Since then, I've been influenced by Brad Warner, Ken Wilber (wow, I typed those two names one after the other and my computer didn't burst into flames!)...I had a bit of a Zen revival when I started listening to an audiobook by Steve Hagen...but before that, I actually got into a totally misguided entanglement with Holosync and binaural beat entrainment stuff. I kept reading...I sat intermittently...sometimes the spaces between sittings would be months.

Of course, now I'm influenced pretty heavily by this place - but it fits in well with Hagen and some of the other stuff I'd read and some of the other places I'd sit. I just could never really fit in at any of the Sangha's I'd attempted to connect with in the past...part of the problem was how unstable my material situation was. I kept getting sucked back to Iron Mountain, MI - where there are no Zen centers. It's taken a long time for me to get off the ground and get the sort of stability where committing to a Sangha was really possible.
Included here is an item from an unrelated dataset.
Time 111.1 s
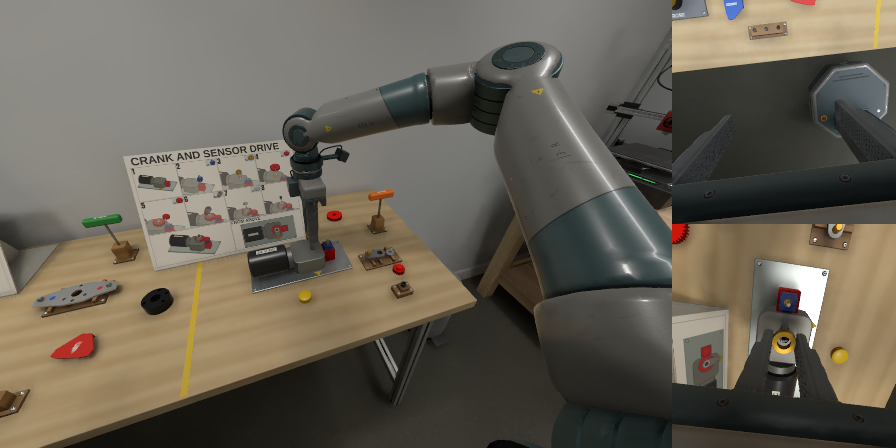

So yeah...'Beyond the Occult' got me started...then Benjamin Hoff's stuff, then Trungpa, the Beats, Hagen, Thannissaro Bhikku, Ken Wilber (actually, Wilber's had a lot of influence on my entire orientation to everything - and also helped me reconcile with people from other mystic/meditative traditions). I'm missing some stuff here, but it's still a really sparse list. In a lot of ways though, I think I'd have been a lot better off with fewer books and ONE really good teacher/sangha.